«Con solo dos películas, tiene ganada la gloria. Exiliado del cine y ya con una carrera literaria, aún no ha llegado en ella a esos hitos pero lleva un ritmo envidiable»
Santiago Lorenzo
«Los huerfanitos»
BLACKIE BOOK
Texto: CÉSAR PRIETO.
Santiago Lorenzo, con solo dos películas, tiene ganada la gloria. Tanto «Mamá es boba» como «Un buen día lo tiene cualquiera» parecen sacadas de la pluma de Rafael Azcona y dirigidas por Berlanga o por Marco Ferreri, por La Cuadrilla, si nos atenemos a momentos más actuales. Afortunadamente la sociedad española tiene aún margen para tratarla de forma ácida y tierna a la vez. Exiliado del cine y ya con una carrera literaria, aún no ha llegado en ella a esos hitos pero lleva un ritmo envidiable. Si en su estreno –»Los millones»– presentaba a un miembro del GRAPO que no podía cobrar la primitiva por carecer de DNI, en la reciente «Los huerfanitos» asistimos a la muerte de un empresario teatral con tanto éxito como derroche pecuniario que deja a sus hijos un teatro ruinoso –el Pigalle– y unas deudas insondables. Hijos que, frutos del desprecio de su padre, odian el teatro y todo lo que huela a escena.
Hay una solución, sin embargo; montar en seis meses una obra con la que obtener una subvención. Como ven ustedes, los mimbres son los justos para acoger un sainete, y así es, y por ello la novela –quizás ganaría algo aligerada de carga retórica– resulta hilarante. Pero en ocasiones llega al lugar donde el sainete –y su paso posterior, Jardiel– se hace arte y se llama esperpento –como estética, no como calificación–. Son breves estampas, pero gloriosas, la descripción de los objetos que se encuentran al llegar al teatro, por ejemplo, los expresionistas juegos de los ancianos técnicos o el descubrimiento de un supermercado baratísimo desde el que pueden alimentar al medio centenar de personas que están instaladas en el Pigalle.

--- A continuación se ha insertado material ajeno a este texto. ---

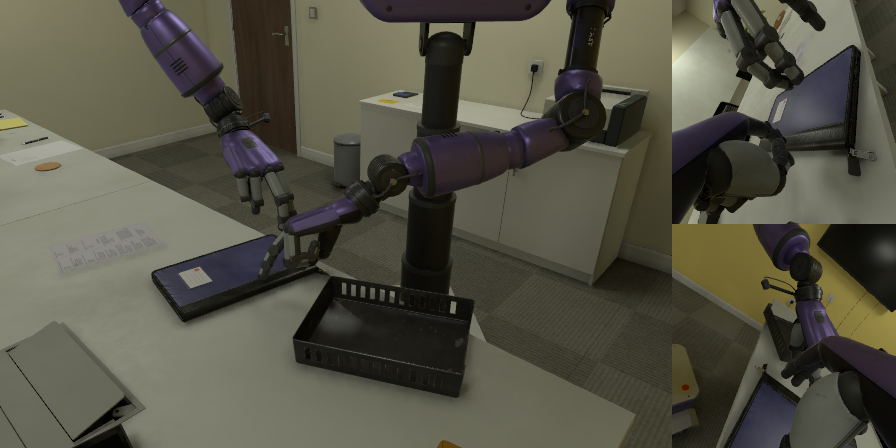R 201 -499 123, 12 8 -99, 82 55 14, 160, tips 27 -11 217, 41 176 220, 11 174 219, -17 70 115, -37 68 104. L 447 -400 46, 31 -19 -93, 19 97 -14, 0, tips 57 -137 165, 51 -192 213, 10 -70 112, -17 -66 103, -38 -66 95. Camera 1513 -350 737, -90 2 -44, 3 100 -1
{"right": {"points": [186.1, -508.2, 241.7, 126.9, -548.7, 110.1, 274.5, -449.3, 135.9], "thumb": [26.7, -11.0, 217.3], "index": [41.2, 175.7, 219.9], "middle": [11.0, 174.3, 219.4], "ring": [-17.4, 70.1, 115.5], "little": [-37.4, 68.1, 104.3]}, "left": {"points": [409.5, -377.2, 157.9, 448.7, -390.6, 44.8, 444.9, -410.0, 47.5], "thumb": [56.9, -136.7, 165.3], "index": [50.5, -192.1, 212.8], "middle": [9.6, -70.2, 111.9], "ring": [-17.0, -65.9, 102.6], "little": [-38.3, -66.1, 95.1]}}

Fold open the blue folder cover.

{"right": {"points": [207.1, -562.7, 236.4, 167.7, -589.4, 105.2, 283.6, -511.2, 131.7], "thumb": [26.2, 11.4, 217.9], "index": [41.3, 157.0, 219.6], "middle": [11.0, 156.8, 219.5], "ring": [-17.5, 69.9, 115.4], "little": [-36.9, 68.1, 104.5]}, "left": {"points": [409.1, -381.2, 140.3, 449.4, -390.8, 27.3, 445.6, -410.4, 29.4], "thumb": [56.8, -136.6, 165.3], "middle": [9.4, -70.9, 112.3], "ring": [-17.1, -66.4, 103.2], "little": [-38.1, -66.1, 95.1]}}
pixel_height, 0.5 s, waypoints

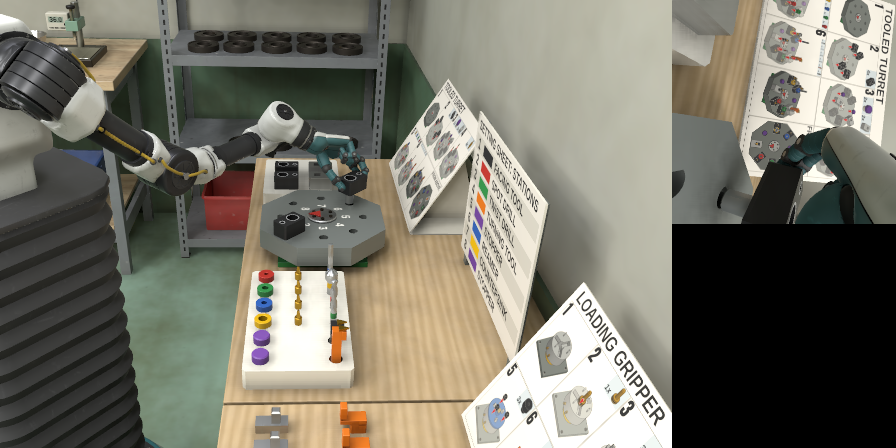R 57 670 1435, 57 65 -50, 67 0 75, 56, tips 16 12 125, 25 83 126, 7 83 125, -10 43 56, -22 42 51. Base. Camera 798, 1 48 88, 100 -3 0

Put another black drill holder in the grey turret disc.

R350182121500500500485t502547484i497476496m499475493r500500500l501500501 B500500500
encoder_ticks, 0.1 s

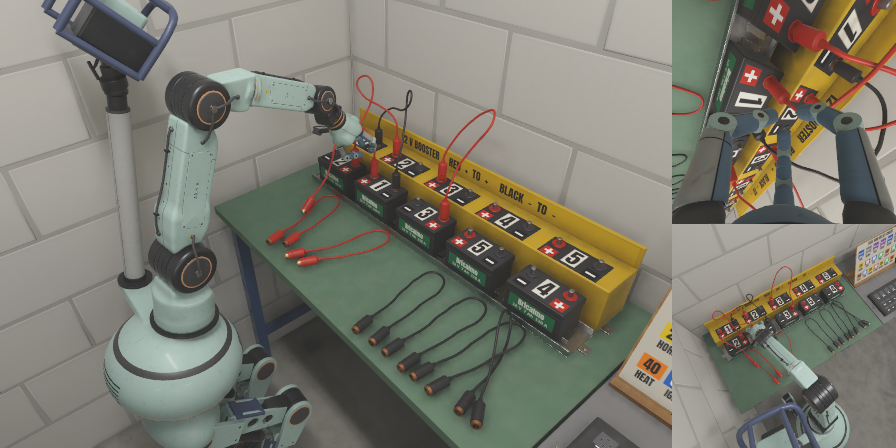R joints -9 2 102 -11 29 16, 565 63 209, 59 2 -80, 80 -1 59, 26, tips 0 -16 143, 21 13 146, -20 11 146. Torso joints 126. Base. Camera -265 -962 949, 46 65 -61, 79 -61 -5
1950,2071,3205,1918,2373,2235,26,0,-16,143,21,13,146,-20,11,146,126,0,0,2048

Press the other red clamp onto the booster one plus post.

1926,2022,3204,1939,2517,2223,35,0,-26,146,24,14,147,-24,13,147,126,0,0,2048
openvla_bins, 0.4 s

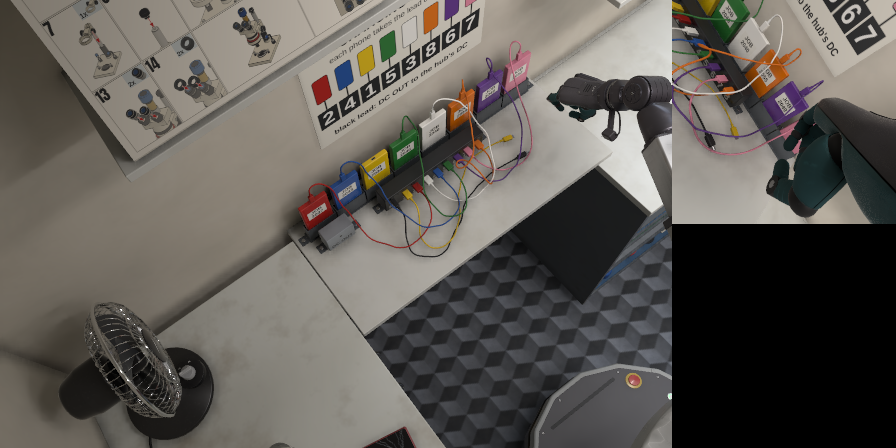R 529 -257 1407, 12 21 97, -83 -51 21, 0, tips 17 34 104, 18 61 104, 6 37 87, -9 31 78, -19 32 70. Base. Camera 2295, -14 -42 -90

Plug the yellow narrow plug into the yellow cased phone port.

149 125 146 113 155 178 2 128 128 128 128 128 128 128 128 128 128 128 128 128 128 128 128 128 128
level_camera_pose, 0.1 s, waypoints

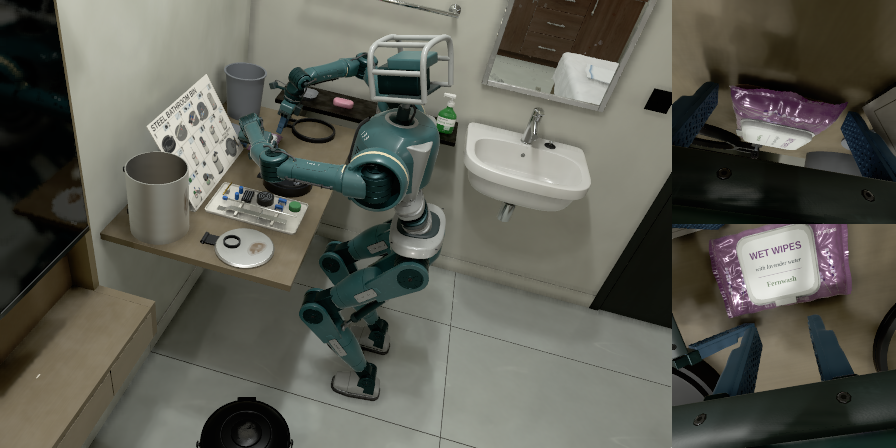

En realidad es una novela de personajes, que tampoco están trabajados psicológicamente, ni falta que les hace. Meros fantoches, se entrecruzan los tres protagonistas y los secundarios para lograr un histerismo y una demencia que el autor sabe canalizar muy bien. Por supuesto, los hermanos no disponen de liquidez y han de contratar a los técnicos de escenario y mantenimiento del antiguo teatro –una panda de descarados septuagenarios que reciben el nombre de Brigada Guajardo– y a unos actores aficionados de un centro de desintoxicación alcohólica para los que el teatro no es más que una terapia. Si pensamos que los objetos son claves como en toda novela de humor –unas rejillas para focos parecen el Santo Grial– y que entre esos objetos encontramos en el escenario cincuenta toneles de vino, imagínense la que se puede avecinar.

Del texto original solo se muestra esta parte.